In the interim, stakeholders can advance their messages to the incoming PC leadership through
I) Building Caucus Support: While the leadership race plays out, stakeholders should build
support for their issues within the PC caucus, particularly among senior caucus members that could
be in cabinet if the PC’s form government in June. Because none of the three main candidates are
currently MPP’s, the new Leader will have to immediately turn to caucus members for briefings on
their concerns/priorities. Stakeholders should be positioned to have one or more caucus members
prepared to raise a stakeholder’s priorities with the new Leader immediately after the race finishes.

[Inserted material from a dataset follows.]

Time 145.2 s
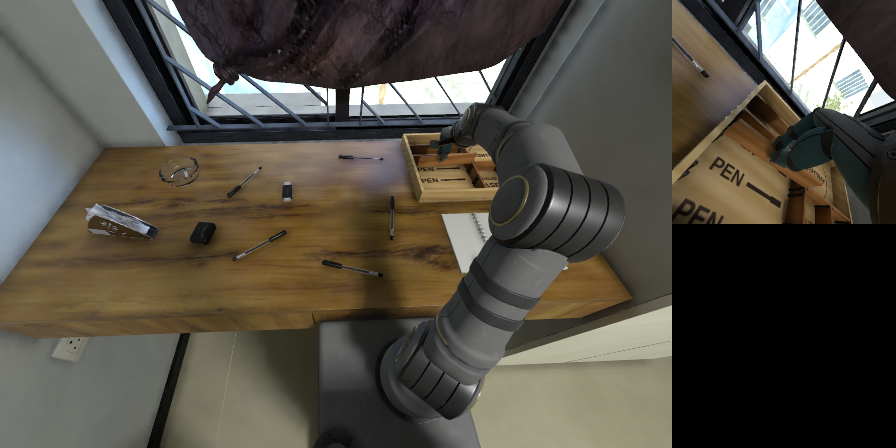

II) Thought Leadership: Stakeholders can also explore a strategy to position themselves as
“thought leaders” on their industry. Opposition parties usually rely on stakeholder input for policy
development because they do not have access to the public service’s expertise. But with the short
window between the end of the PC leadership race and the beginning of the provincial campaign,
stakeholders should be positioned to provide comprehensive analysis on their issues, particularly if
the objective is to change the PC platform. One medium for thought leadership is to align with
independent third parties, such as think-tanks, to validate a stakeholder’s policy position.
III) Communication Campaigns: A strategic communications campaign can serve to add public
profile to a stakeholder’s policy concerns. Communicating a set of key messages in the public
forum, through earned media, digital and social media, advertising or grassroots advocacy, puts a
policy issue on the public radar and can prompt political officials to respond accordingly.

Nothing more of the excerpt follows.